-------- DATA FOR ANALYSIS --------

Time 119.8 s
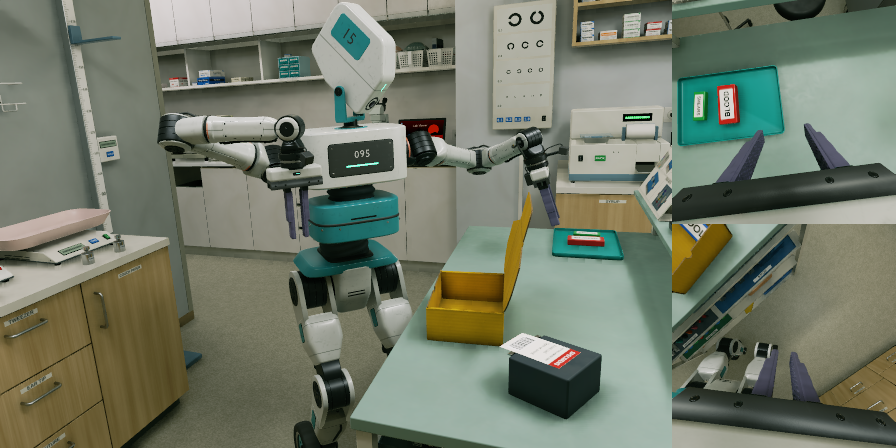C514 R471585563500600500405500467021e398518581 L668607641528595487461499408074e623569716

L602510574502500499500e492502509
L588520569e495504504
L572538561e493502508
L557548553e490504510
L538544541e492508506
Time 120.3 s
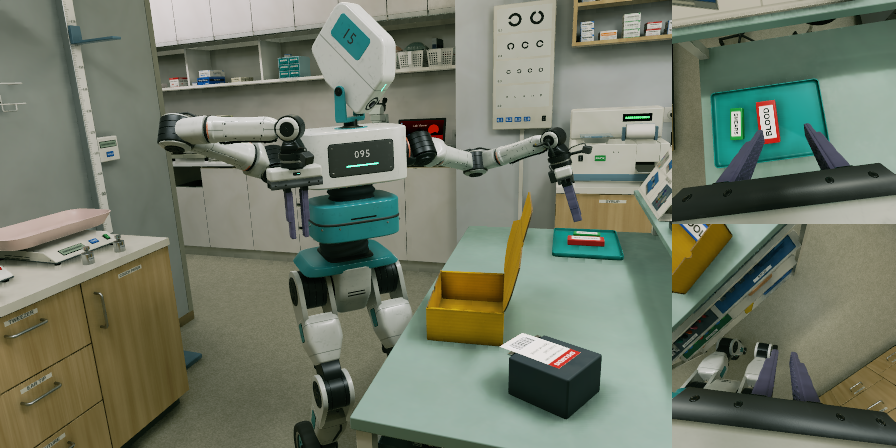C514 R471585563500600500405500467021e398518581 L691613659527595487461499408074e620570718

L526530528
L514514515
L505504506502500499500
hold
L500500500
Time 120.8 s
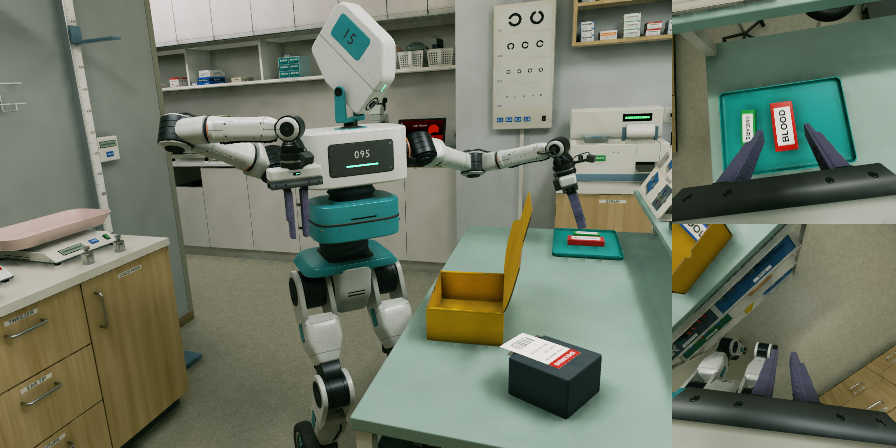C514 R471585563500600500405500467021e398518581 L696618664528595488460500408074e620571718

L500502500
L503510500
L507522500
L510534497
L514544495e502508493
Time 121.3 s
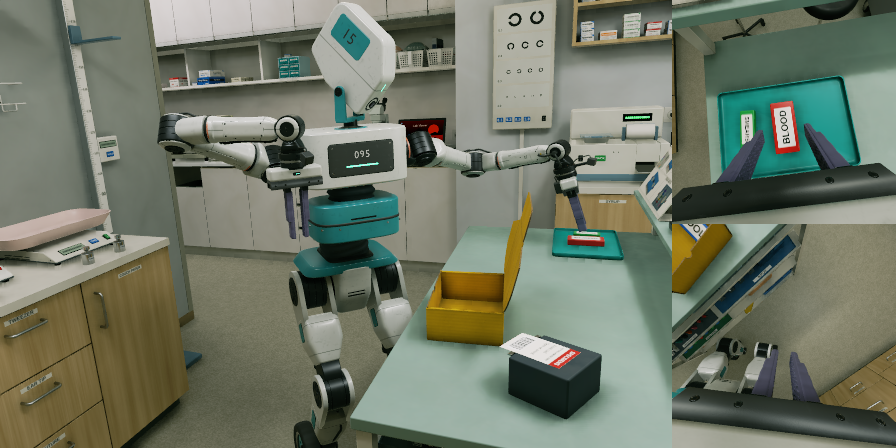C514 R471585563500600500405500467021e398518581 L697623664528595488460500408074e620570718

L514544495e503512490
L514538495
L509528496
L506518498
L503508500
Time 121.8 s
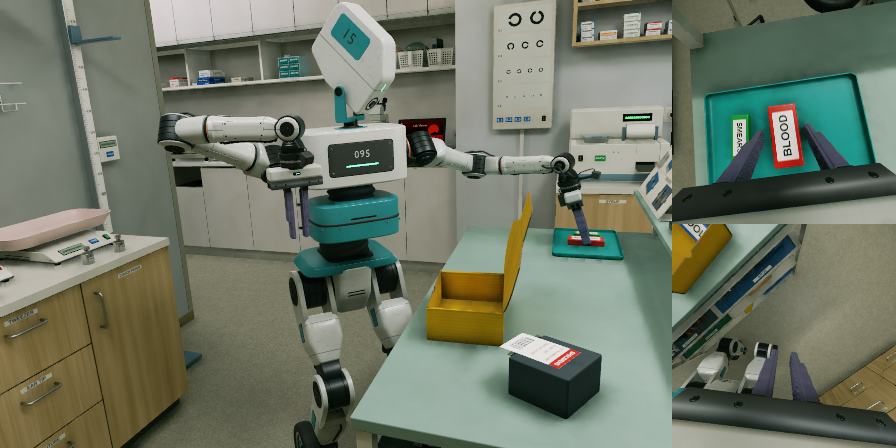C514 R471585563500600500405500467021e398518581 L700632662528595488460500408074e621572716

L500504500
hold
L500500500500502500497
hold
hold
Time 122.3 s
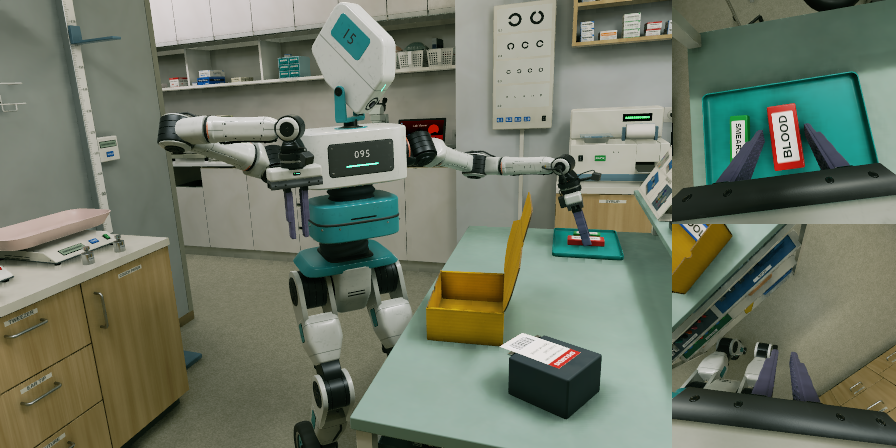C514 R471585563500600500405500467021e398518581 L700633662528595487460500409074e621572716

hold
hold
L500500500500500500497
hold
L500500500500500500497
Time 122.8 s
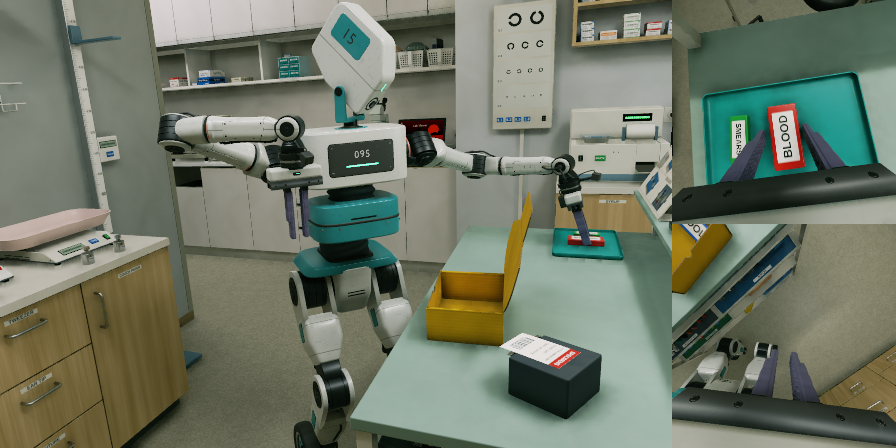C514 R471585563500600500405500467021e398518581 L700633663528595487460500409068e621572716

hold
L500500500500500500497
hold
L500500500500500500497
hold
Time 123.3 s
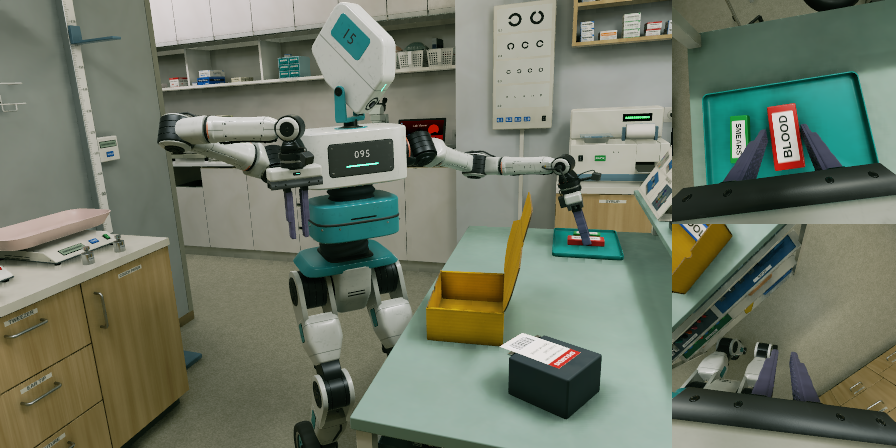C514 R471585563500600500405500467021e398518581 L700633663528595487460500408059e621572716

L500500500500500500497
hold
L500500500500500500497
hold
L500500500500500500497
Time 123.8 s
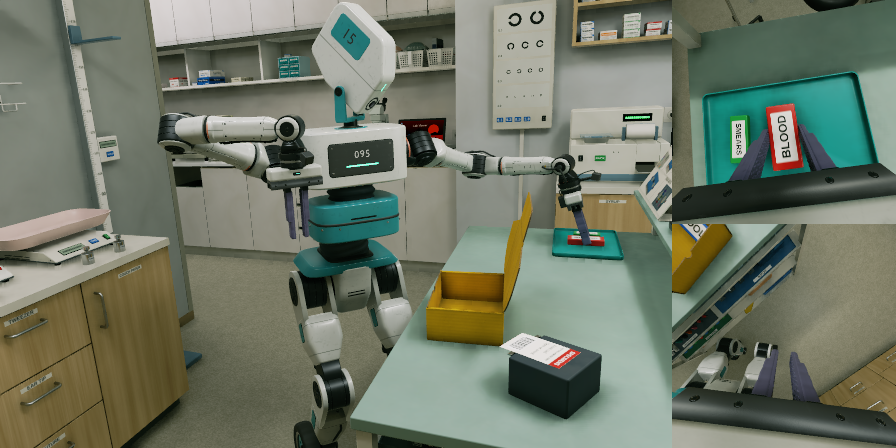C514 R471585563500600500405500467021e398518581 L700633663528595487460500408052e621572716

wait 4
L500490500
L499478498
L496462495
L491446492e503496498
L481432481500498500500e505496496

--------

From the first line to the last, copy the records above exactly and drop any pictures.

Time 119.8 s
C514 R471585563500600500405500467021e398518581 L668607641528595487461499408074e623569716

L602510574502500499500e492502509
L588520569e495504504
L572538561e493502508
L557548553e490504510
L538544541e492508506
Time 120.3 s
C514 R471585563500600500405500467021e398518581 L691613659527595487461499408074e620570718

L526530528
L514514515
L505504506502500499500
hold
L500500500
Time 120.8 s
C514 R471585563500600500405500467021e398518581 L696618664528595488460500408074e620571718

L500502500
L503510500
L507522500
L510534497
L514544495e502508493
Time 121.3 s
C514 R471585563500600500405500467021e398518581 L697623664528595488460500408074e620570718

L514544495e503512490
L514538495
L509528496
L506518498
L503508500
Time 121.8 s
C514 R471585563500600500405500467021e398518581 L700632662528595488460500408074e621572716

L500504500
hold
L500500500500502500497
hold
hold
Time 122.3 s
C514 R471585563500600500405500467021e398518581 L700633662528595487460500409074e621572716

hold
hold
L500500500500500500497
hold
L500500500500500500497
Time 122.8 s
C514 R471585563500600500405500467021e398518581 L700633663528595487460500409068e621572716

hold
L500500500500500500497
hold
L500500500500500500497
hold
Time 123.3 s
C514 R471585563500600500405500467021e398518581 L700633663528595487460500408059e621572716

L500500500500500500497
hold
L500500500500500500497
hold
L500500500500500500497
Time 123.8 s
C514 R471585563500600500405500467021e398518581 L700633663528595487460500408052e621572716

wait 4
L500490500
L499478498
L496462495
L491446492e503496498
L481432481500498500500e505496496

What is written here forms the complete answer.